L’anima profondamente, come già evidenziato in apertura, commerciale del disco, è infatti talmente lampante e dichiarata da far talora dubitare della genuinità del prodotto, lasciando intravedere una chiarissima volontà di risultare ammiccante ed orecchiabile anche ai neofiti o a coloro i quali con il gothic-metal nulla hanno a che spartire, nel tentativo, già riuscito tempo fa agli
Evanescence, di conquistare il grande pubblico con qualcosa di diretto ma al contempo corposo, piacevole sin da subito e non bisognoso di particolari elucubrazioni o cultura musicale per essere apprezzato e capito.
Di certo il capolavoro immortale a nome
’Mother Earth’ risulta ancora a tutti gli effetti inarrivabile per potenza immaginifica, forza concettuale ed arte pura, pur tuttavia è impossibile negare la validità di un lavoro che merita reiterati ascolti e non tradisce anche a distanza di qualche tempo, offrendo alcuni piccoli capolavori di profondità e sentimento come la veemente
‘What Have You Done’ (singolone scala-classifiche con
Keith Caputo dei Life Of Agony in veste di guest Star), la successiva
‘Frozen’ dai suoni profondissimi e dal grandissimo ritornello, la hollywoodiana
‘Hand Of Sorrow’, dotata di orchestrazioni degne di
Dimmu Borgir e
Rhapsody of Fire, per concludere con la dolcissima
‘All I Need’, vero apice del disco a giudizio di chi scrive, grazie alla grande comunicatività e feeling elargiti a piene mani in pochi minuti di straordinaria carica passionale.
Facendo un paio di rapidi conti dunque, il risultato ci porta ad una affermazione oggettivamente incontrovertibile che definisce
‘The Heart Of Everything’ come un album di altissimo livello, composto da tutti gli ingredienti necessari a convincere pubblico e critica: buone canzoni, ottimo feeling e suoni potenti.

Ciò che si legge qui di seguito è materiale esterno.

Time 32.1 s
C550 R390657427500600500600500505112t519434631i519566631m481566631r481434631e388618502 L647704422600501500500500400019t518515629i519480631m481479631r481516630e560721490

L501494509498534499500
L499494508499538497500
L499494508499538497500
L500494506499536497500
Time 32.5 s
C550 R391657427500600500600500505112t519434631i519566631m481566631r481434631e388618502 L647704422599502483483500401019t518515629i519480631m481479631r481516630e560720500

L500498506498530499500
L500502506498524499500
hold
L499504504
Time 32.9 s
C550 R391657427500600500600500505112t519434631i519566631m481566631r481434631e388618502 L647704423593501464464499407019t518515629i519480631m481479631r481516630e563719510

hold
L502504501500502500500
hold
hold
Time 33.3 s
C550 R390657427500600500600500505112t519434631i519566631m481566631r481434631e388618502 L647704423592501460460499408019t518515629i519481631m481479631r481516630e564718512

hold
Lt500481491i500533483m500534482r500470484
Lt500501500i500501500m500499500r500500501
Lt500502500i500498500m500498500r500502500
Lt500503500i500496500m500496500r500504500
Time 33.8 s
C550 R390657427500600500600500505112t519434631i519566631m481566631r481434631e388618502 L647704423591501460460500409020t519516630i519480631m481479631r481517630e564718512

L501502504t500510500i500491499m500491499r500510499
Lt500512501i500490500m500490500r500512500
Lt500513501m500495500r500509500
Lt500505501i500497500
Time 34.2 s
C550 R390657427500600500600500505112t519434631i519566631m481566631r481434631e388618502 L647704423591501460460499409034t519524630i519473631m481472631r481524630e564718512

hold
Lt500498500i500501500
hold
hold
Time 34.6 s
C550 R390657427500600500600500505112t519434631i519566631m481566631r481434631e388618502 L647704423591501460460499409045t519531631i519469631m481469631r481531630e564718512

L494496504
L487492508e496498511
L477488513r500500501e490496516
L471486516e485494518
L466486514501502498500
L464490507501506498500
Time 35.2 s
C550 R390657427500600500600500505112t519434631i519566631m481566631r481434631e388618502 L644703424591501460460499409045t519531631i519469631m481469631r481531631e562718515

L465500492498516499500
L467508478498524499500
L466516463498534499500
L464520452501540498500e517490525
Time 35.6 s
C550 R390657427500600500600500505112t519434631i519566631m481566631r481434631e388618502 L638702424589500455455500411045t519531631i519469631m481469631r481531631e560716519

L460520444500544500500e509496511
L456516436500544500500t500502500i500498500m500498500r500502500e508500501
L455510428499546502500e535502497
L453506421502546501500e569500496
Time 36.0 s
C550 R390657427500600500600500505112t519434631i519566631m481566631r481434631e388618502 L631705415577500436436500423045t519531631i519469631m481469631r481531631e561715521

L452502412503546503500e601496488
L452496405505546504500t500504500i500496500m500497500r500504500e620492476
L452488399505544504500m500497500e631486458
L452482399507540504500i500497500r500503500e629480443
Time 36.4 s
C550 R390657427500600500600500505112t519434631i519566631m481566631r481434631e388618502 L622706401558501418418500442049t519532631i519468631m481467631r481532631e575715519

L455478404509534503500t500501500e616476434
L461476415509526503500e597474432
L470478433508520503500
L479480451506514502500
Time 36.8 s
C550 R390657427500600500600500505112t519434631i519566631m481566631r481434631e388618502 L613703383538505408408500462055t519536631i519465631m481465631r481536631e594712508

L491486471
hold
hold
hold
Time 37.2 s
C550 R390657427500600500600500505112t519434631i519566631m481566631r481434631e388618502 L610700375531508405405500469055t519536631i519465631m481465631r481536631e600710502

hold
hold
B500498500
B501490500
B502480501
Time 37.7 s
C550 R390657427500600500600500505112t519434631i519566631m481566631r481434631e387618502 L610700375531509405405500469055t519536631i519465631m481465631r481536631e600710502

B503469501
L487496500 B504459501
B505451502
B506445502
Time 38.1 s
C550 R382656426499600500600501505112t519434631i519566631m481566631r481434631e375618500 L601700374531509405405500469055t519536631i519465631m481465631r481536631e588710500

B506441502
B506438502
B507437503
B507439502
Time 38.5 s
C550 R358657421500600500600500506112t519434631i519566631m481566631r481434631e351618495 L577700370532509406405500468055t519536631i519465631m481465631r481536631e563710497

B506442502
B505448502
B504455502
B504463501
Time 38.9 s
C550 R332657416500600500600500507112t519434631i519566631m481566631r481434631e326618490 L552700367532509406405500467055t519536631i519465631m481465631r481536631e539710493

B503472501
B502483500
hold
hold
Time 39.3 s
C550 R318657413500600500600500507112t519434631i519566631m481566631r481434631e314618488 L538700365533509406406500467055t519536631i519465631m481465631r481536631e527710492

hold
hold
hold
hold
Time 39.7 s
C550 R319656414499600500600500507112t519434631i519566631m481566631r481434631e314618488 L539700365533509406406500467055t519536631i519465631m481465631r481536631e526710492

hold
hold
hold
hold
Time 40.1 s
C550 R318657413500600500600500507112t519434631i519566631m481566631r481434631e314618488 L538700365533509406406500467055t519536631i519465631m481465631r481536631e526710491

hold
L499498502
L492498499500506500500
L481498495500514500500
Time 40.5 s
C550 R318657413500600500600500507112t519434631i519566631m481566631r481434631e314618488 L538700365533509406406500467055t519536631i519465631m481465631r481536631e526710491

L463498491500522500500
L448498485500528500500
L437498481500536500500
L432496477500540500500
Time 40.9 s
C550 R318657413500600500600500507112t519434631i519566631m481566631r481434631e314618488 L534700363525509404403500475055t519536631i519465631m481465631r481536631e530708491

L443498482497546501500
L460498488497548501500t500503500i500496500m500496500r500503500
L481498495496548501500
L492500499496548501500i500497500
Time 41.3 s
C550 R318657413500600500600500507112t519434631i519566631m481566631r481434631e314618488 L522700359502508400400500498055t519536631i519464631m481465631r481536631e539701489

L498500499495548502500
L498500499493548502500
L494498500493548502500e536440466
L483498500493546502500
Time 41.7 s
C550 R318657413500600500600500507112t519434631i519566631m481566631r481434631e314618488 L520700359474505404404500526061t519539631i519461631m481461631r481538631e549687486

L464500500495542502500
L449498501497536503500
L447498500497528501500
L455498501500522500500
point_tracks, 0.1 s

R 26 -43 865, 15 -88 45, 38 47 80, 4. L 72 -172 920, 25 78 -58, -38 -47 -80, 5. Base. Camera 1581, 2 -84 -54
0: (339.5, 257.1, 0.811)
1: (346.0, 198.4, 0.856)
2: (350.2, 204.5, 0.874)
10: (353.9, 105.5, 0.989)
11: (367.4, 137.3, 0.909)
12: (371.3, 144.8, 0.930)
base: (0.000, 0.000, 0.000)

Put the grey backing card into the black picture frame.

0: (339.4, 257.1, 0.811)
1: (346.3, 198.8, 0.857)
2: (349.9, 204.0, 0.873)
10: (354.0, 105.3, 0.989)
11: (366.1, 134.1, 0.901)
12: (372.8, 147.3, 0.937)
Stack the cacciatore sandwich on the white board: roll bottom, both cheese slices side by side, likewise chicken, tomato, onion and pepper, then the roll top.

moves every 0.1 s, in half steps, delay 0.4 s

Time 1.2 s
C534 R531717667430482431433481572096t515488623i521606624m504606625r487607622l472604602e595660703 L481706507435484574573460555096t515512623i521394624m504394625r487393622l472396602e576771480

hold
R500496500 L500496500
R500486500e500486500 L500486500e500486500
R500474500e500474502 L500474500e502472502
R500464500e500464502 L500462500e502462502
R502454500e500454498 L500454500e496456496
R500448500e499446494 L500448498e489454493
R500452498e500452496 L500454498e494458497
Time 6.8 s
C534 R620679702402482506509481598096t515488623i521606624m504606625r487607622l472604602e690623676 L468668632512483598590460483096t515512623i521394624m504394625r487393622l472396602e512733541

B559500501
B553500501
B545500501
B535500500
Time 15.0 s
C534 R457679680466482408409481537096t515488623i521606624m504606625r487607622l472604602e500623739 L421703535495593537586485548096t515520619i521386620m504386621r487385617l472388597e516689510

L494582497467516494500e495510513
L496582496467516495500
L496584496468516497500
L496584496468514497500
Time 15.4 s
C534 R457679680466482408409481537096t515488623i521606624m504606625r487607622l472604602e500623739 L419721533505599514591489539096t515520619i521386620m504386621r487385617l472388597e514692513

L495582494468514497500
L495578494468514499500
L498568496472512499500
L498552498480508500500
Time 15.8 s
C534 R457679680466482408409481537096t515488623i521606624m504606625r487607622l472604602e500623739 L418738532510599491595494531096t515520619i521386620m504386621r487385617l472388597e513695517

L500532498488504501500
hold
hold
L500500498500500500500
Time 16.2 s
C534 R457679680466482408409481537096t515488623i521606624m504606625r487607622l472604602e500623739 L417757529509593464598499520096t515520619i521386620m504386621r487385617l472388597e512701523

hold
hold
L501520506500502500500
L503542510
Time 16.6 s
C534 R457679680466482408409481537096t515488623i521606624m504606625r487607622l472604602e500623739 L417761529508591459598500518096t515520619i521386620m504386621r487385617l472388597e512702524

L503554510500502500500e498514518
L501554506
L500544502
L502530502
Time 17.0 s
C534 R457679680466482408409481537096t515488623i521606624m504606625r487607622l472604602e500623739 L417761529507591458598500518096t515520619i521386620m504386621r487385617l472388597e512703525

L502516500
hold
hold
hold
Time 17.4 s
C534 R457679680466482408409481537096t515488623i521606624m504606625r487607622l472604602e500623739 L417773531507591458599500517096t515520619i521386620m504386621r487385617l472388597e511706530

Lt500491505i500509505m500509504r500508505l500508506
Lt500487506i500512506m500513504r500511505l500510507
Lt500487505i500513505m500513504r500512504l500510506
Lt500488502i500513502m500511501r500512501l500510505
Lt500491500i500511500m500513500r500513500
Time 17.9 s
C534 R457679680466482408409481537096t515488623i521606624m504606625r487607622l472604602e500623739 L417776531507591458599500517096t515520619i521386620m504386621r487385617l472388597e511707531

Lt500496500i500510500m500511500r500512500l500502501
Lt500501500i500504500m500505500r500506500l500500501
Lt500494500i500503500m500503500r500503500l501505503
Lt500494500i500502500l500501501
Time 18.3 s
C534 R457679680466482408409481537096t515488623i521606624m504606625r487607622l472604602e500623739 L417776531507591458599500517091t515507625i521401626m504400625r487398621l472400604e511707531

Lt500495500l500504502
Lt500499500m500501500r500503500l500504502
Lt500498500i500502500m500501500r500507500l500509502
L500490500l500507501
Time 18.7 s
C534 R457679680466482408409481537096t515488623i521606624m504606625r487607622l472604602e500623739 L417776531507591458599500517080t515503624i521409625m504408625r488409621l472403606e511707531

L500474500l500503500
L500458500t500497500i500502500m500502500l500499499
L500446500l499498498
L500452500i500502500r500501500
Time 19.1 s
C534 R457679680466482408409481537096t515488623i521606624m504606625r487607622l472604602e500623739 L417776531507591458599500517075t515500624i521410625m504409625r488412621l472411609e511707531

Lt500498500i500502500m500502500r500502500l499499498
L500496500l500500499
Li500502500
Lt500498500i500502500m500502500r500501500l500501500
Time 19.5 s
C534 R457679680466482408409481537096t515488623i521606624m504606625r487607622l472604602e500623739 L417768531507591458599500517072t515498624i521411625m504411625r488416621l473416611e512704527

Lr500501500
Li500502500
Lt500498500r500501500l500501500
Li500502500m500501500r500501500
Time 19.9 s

Per concludere, come detto in partenza, ognuno avrà avuto, o avrà, la giusta e legittima occasione di formulare una opinione propria sull’album, dal canto mio non posso far altro che terminare questa recensione con un pensiero semplice e mirato: “commerciale” ed accessibile non significano necessariamente povero di qualità e valore e
‘The Heart Of Everything’ è qui a dimostrarlo con evidente e lapalissiana chiarezza.
Tracklist:
01. The Howling
02. What Have You Done
03. Frozen
04. Our Solemn Hour
05. The Heart Of Everything
06. Hand Of Sorrow
07. The Cross
08. Final Destination
09. All I Need
10. The Truth Beneath The Rose
11. Forgiven
Line Up:
Sharon Den Adel – Voce
Robert Westerholt – Chitarra
Ruud Jolie – Chitarra
Jeroen Van Veen – Basso
Stephen van Haestregt – Batteria
Martijn Spierenburg - Tastiere
Commenti dei lettori (33)
purtroppo quì non si tratta di giudicare la commercialità dell'album, quì si ha volutamente messo da parte la
matrice Gothic-metal a favore di un "pop-rock" tanto
lampante quanto banale!
per me è stato un colpo... il 70 lo meritano per le sole tracce salvabili:
Forgiven e Our solemn hour.
Tutto già sentito e studiato per essere un clone e far soldi.Da ascoltatore metal è una cosa che non concepisco...
Poi non vedo cosa centrano i lacuna coil... che non mi smebra si possano tacciare di commercialità neppure lontanamnete!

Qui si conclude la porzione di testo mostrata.